2. Blot the turkey with paper towels to dry the skin and stuff the cavity with paper towels. Cover the turkey with paper towels (on a platter or sheet pan) and place in the refrigerator until the oven is heated.

3. While your oven is resting, take the turkey and rest it on the breast, with the back facing up. I chose to cover my work area with plastic sheeting (ok, fine, it’s a cut up garbage bag) to minimize clean up.

kitchen work space and wood fired oven

4. Using your poultry shears, cut the backbone from the turkey. This is done by starting to snip along one side, from neck to cavity, then repeating on the other side of the backbone. This does require a little hand strength, but it only takes a few minutes. I found that the easiest method was by using small snips with the point of the shears, rather than wedging the shears to the hilt and trying to hack through.

poultry shears and wood fired oven

Do not try this with the pair of scissors you use to open your chip bags. 

5. After the backbone is removed, you can choose to arrange the turkey on a sheet pan or roasting pan over a bed of celery, carrots, quartered onions, and/or fresh herbs. The vegetables will release enough liquid to ensure your herbs don’t vaporize and catch the turkey drippings (pro tip: use the veg in your stock/gravy). If you choose to skip the veggies, use a roasting rack and plan for your drippings to burn away.

I did neither of these things; instead, I propped my turkey up on balls of aluminum foil. I’m resourceful like that.

6. Give your turkey a last once over with paper towels, making sure it is as dry as you can get it (dry skin = crispy skin). Trim away any excess skin around the neck or elsewhere. Brush both sides of the turkey with melted butter and season liberally with salt and pepper. If you have another seasoning you like, go for it, but you truly don’t need anything else. Tuck the wings behind and turn the thighs so that they are lying flat against the pan.

    raw spatchcocked turkey back view    raw spatchcocked turkey front view

7. Place the turkey in the oven, add the insulated door, and cook for 1 hour. After an hour, my bird was crackling, crisp, and golden brown. I gave it an extra 15 minutes to ensure the meat was brought to temperature (165 for the thigh, slightly less for the breast).
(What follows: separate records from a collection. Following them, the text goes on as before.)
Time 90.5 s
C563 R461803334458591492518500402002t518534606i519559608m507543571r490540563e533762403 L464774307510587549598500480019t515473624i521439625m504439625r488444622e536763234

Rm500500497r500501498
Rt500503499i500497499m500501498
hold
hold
raw turkey in a wood fired oven close up of crispy turkey skin That is some crispy salty goodness

8. Rest the turkey for 30 minutes. Undoubtedly you know by now that if you immediately cut into the turkey, all of the moisture will run out of it and you will be left with shoe leather.

9. That’s it. Really. I have to say, I used only salt, pepper, and butter and this was one of the best turkeys I have ever tasted. I did not share. I did not offer tastes to my co-workers. I packed up the entire bird and took it home, where I ate it, hunching over protectively, glaring wildly at my husband and dogs if they dared take a step in my direction. It was that good.

I will most definitely be cooking my Thanksgiving turkey(s) with this method. I might see a few raised eyebrows when I bring out a lazy, splayed entree, but I feel pretty confident that what is lacking in presentation is more than compensated for in tastiness.